In his acceptance of the honour, Jones would tell his hosts: “I could take out of my life everything except my experiences at St Andrews, and I would still have had a rich and full life.”
Short putt
These links with the past, with the Home of Golf, are what make the Open championship so special when the cycle brings the event back home to St Andrews.
Jack Nicklaus got that. The Golden Bear won two Claret Jugs on the Old Course, the first in 1970 and the second in 1978. In that 1970 win, it will be remembered, Doug Sanders had a short putt – two and a half feet – on the 18th green of the final round to win, only to miss. Nicklaus won the following day's play-off.
“I remember I used to go down to Bob Jones’s cabin before The Masters every year, and he talked a little bit about St Andrews. And the one thing he said, you know, ‘Your golfing career as a champion is not complete unless you win at St Andrews’. And I always had that in the back of my mind. Actually, it was in the front of my mind,” Nicklaus recalled.

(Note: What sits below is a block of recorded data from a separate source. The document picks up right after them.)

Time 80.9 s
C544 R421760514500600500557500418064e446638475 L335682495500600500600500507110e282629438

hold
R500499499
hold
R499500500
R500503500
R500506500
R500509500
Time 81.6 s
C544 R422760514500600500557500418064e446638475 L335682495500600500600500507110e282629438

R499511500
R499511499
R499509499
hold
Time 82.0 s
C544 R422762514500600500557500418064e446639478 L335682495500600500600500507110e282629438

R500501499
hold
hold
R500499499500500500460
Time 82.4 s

It was appropriate that Nicklaus's last competitive round came at the 2005 British Open at St Andrews. When the R&A's Peter Dawson – who arranged for the championship to be moved forward a year so that Nicklaus, in his 65th year, could use it to bow out – was asked if there were any special tribute planned for the 18-times Major champion, he replied: "Jack would rather be treated as a competitor than a monument".
Blue sweater
As it happened, Nicklaus’s farewell on the Old Course was marked by the issuing of a special £5 bank note with him on it; and, for the two rounds he played, before standing with
Luke Donald
and
Tom Watson
by the Swilcan Bridge to bid adieu, Nicklaus wore a blue sweater; just as he had done in winning in 1978.

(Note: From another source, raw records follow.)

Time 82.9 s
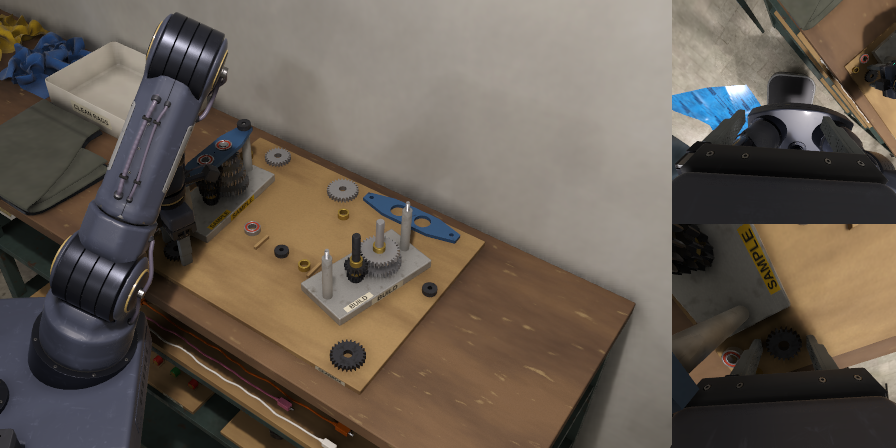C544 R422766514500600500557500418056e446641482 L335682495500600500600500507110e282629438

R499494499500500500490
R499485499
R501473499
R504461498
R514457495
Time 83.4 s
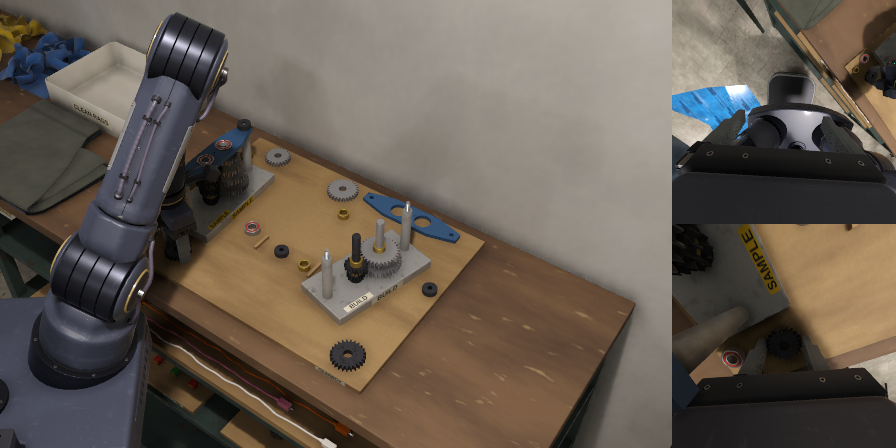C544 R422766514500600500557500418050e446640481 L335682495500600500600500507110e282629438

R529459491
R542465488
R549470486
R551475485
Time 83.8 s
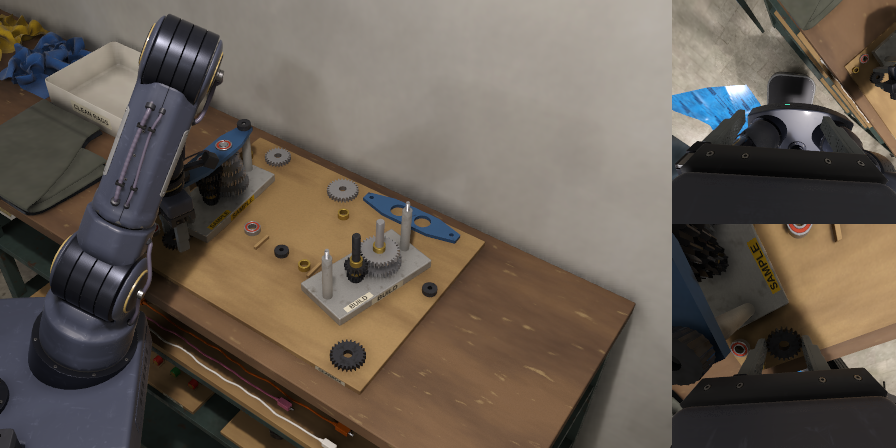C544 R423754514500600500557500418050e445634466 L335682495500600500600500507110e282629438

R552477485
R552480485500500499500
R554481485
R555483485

“The Old Course to me is a very special place just because of what it is, where it is, how it sits here and how it relates to the history of the game of golf. That’s what’s special. I suppose if you took St Andrews and put it somewhere else it would be another golf course. But because it’s here, because of what it is and what it meant to the game of golf it becomes something very, very special,” said Nicklaus.
Tiger Woods also got that connect with history. How very appropriate then that Woods would win the 2000 British open at St Andrews, a win that would – at the age of 24 – have him join Nicklaus, Ben Hogan, Gary Player and Gene Sarazen as the only players to win the professional career Grand Slam.
Not only that, but Woods put on a masterclass that year. He won by eight shots from distant runners-up Ernie Els and Thomas Bjorn and the coronation was all the more fitting in that it took place at St Andrews.
What new piece of history awaits this coming week on the Old Course?